С 1954 по 1963 год мама работала воспитателем в детском доме №32 – вплоть до его закрытия, а с 1965 по 1973 – библиотекарем в восьмилетней школе №7 (с 1970 – средняя школа №6), с 1977 – библиотекарем в филиале №2 библиотеки города Видное. В 1990 году вышла на пенсию. Это фактическая канва маминой жизни и основные места ее работы.
В промежутках были еще недолгие моменты, когда она трудилась кассиром в сбербанке и парикмахерской, киоскером в Союзпечати, а также продавцом в книжном магазине – именно в этот момент мама и попала первый раз в психиатрическую больницу, хотя проблемы начались гораздо раньше. За год до этого мама заболела воспалением легких. Она вбила себе в голову, что у нее рак крови. Помню, как килограммами покупала на рынке морковь и делала сок, потому что мама где-то прочла, что морковь лечит, в результате мамина кожа стала желтой от каротина.

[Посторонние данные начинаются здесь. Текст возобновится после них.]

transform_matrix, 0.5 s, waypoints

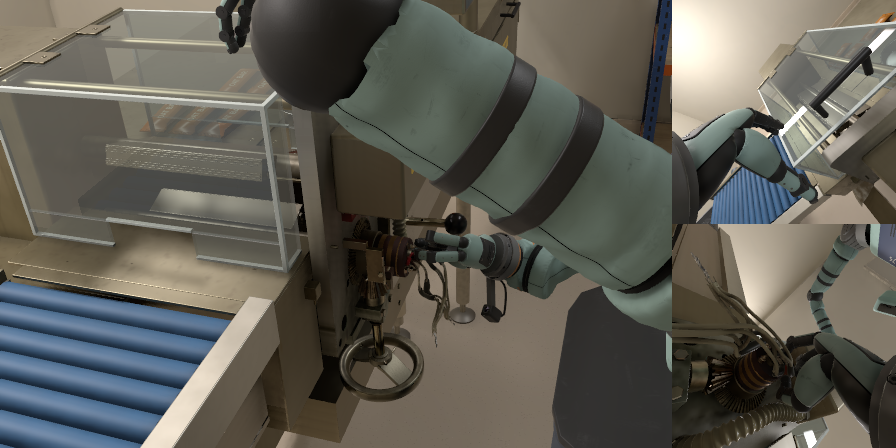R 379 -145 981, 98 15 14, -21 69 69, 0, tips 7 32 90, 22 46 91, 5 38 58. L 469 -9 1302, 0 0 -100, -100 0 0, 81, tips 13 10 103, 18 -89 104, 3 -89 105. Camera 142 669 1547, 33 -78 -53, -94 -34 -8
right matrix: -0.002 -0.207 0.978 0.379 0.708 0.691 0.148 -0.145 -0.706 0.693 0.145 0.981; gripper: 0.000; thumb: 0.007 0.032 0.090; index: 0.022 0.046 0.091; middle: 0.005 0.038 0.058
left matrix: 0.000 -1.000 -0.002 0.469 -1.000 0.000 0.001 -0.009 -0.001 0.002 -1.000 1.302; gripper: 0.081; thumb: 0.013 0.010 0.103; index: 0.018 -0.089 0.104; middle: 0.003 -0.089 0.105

Потом она подсела на книжку Ю. С. Николаева и Е. И. Нилова «Голодание ради здоровья» и по книжному методу провела почти месяц полной голодовки. Мама очень сильно похудела, и к январю 1977 года крыша у нее совсем съехала. Хотя доктор Николаев и применял методику лечения нервно-психических заболеваний дозированным голоданием, у мамы заболевание обострилось до стадии активного бреда. Я вызвала участковую докторицу, та сразу все поняла, и маму на скорой отправили в психиатрическую больницу.
Маме было 50, мне – 24. Я была тогда довольно инфантильным существом, к маме привыкла и долго не замечала ее странностей. Позже никто из множества психиатров, с которыми мне пришлось иметь дело за всю жизнь, никогда не объяснял мне мамин диагноз, суть заболевания и проблемы, с которыми я могу столкнуться. Да я толком и диагноза-то не знаю – кажется, шизофрения. Или маникально-депрессивный психоз? Мания преследования у нее определенно была.